Over by the bikes, someone yells, “Get that piece of Oriental trash outta here!” He’s running toward a Vietnam vet who has just cruised up on a Honda. The tone is half-serious. “We don’t want that Japanese garbage here. This is Harley country!”

Florence flicks her head around, seems to flinch, then turns back toward the party.

“She’s . . . sensitive about that,” explains longtime friend Margaret Barbola. Florence, she says, was married to an Asian once.

Advertisement

It turns out Florence Leach came to these borderlands to leave behind the racial prejudice she had faced “back in the world,” many years ago.

It was after her first husband died in 1938 that Florence fell in love with Chi Won Lee. He was a Korean chef. She was a waitress. It was 1942, when an Anglo marrying an Asian was unthinkable. But not for Florence. Here at last was a man who did not try to change her, to dominate her.

Things were fine while the two worked together in a restaurant in Oakland. But when they tried to live elsewhere, they found that no one would rent to them.

“Florence used to go ahead and find places on her own,” says Barbola. “As soon as her husband arrived, they’d be ejected.”

Barbola says the couple crossed the border to Tecate, Mexico, to get away from it all. They opened a restaurant called El Californiano, and Florence and Lee worked together until he died in 1960.

“You talk about civil rights?” says Barbola. “Florence was way ahead of her time . . . she had an open mind when it definitely wasn’t fashionable. And she had guts. Always has. Forget her biker fame.”

Advertisement

The crowd stirs. Something’s happening. “Make way!” somebody yells. There’s a roar of a throaty engine. Bill Smith comes wheeling his Harley through the crowd. “Florence!

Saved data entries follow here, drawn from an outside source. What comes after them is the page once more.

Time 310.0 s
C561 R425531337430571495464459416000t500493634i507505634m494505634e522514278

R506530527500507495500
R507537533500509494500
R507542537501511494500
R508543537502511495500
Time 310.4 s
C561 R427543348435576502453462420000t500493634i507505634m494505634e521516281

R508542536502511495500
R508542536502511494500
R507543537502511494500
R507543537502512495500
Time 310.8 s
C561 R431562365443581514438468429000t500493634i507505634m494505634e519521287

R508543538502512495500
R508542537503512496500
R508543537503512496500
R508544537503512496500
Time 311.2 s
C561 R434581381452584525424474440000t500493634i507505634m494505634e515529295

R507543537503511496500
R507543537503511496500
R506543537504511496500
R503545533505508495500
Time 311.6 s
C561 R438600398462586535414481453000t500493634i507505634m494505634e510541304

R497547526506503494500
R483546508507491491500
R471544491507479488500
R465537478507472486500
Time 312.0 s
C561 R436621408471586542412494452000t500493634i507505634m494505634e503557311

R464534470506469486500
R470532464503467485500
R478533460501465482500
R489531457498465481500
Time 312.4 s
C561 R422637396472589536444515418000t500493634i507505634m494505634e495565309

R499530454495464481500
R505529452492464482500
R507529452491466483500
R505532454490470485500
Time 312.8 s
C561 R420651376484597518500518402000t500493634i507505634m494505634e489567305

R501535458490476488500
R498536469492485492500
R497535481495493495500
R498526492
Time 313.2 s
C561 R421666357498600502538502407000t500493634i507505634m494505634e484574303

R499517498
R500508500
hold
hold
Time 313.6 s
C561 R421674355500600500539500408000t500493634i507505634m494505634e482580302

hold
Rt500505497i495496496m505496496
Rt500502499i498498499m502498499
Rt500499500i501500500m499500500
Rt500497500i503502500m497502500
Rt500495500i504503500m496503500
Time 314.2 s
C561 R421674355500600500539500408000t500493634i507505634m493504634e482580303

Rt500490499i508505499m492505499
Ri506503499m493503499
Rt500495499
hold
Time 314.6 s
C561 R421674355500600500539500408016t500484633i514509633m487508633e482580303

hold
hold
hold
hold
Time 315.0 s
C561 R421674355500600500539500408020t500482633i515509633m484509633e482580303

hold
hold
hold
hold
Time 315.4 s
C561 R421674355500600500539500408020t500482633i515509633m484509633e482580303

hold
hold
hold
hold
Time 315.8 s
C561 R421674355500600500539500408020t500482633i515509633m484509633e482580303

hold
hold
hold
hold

Let’s ride!”

Florence appears, squares her cap, and starts to climb aboard. She needs help to lift her leg over the saddle. Who can blame her? After all, she is 101. Once on, she clings to Bill and grins.

It seems like one of those ancient seasonal rites. Once more, here’s Florence, riding with Bill. It somehow makes things right for the next year.

To the cheers, the two roar down the dirt road in a cloud of dust that the setting sun has turned into luminous pink.

“I’ll be back,” Florence shouts in her little voice. “Watch me when we come back up this hill!”